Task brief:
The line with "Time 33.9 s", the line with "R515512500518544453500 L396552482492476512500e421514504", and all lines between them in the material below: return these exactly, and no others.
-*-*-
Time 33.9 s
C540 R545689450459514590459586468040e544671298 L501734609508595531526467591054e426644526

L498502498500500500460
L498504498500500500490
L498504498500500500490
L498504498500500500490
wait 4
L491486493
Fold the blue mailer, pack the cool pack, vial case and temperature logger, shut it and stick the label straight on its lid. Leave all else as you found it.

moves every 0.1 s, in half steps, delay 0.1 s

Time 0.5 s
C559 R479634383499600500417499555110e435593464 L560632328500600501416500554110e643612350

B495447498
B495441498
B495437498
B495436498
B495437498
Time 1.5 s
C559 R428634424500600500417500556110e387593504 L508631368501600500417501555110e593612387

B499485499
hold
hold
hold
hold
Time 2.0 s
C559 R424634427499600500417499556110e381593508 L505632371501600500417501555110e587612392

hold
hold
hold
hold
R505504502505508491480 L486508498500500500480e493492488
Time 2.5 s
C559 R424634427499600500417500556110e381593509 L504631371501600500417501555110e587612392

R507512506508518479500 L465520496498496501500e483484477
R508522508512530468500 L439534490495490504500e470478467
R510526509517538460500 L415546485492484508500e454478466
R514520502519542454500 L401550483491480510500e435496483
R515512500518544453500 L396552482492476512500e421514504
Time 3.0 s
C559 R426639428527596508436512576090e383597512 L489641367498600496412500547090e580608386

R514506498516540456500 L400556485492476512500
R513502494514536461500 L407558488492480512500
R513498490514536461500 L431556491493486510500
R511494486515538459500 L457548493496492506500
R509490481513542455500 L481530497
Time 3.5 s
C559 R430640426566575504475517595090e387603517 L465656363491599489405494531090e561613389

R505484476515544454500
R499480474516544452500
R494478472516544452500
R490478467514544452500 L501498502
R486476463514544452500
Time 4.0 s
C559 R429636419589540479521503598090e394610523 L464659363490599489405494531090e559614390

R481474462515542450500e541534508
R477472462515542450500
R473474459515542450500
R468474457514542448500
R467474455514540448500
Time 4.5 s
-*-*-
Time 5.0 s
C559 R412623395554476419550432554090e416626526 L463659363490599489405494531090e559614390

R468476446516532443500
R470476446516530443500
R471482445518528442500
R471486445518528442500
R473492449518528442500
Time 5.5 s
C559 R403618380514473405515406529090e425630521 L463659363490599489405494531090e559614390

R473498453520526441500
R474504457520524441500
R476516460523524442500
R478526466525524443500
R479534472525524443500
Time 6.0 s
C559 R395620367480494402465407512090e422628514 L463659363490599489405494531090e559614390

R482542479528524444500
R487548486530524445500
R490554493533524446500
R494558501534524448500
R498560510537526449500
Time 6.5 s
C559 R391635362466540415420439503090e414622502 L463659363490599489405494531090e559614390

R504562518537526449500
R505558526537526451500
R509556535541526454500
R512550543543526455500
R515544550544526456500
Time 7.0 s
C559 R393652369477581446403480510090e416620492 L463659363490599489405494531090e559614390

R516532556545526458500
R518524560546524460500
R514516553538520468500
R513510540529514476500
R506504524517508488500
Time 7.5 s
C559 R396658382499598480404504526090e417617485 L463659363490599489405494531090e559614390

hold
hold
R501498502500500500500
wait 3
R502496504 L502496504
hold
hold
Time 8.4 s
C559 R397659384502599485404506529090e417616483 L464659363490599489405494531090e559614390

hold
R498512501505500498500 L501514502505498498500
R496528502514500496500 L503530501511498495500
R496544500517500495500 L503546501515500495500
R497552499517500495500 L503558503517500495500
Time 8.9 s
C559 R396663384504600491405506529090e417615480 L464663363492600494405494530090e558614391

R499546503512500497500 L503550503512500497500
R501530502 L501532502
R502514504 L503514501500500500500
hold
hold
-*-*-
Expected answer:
Time 33.9 s
C540 R545689450459514590459586468040e544671298 L501734609508595531526467591054e426644526

L498502498500500500460
L498504498500500500490
L498504498500500500490
L498504498500500500490
wait 4
L491486493
Fold the blue mailer, pack the cool pack, vial case and temperature logger, shut it and stick the label straight on its lid. Leave all else as you found it.

moves every 0.1 s, in half steps, delay 0.1 s

Time 0.5 s
C559 R479634383499600500417499555110e435593464 L560632328500600501416500554110e643612350

B495447498
B495441498
B495437498
B495436498
B495437498
Time 1.5 s
C559 R428634424500600500417500556110e387593504 L508631368501600500417501555110e593612387

B499485499
hold
hold
hold
hold
Time 2.0 s
C559 R424634427499600500417499556110e381593508 L505632371501600500417501555110e587612392

hold
hold
hold
hold
R505504502505508491480 L486508498500500500480e493492488
Time 2.5 s
C559 R424634427499600500417500556110e381593509 L504631371501600500417501555110e587612392

R507512506508518479500 L465520496498496501500e483484477
R508522508512530468500 L439534490495490504500e470478467
R510526509517538460500 L415546485492484508500e454478466
R514520502519542454500 L401550483491480510500e435496483
R515512500518544453500 L396552482492476512500e421514504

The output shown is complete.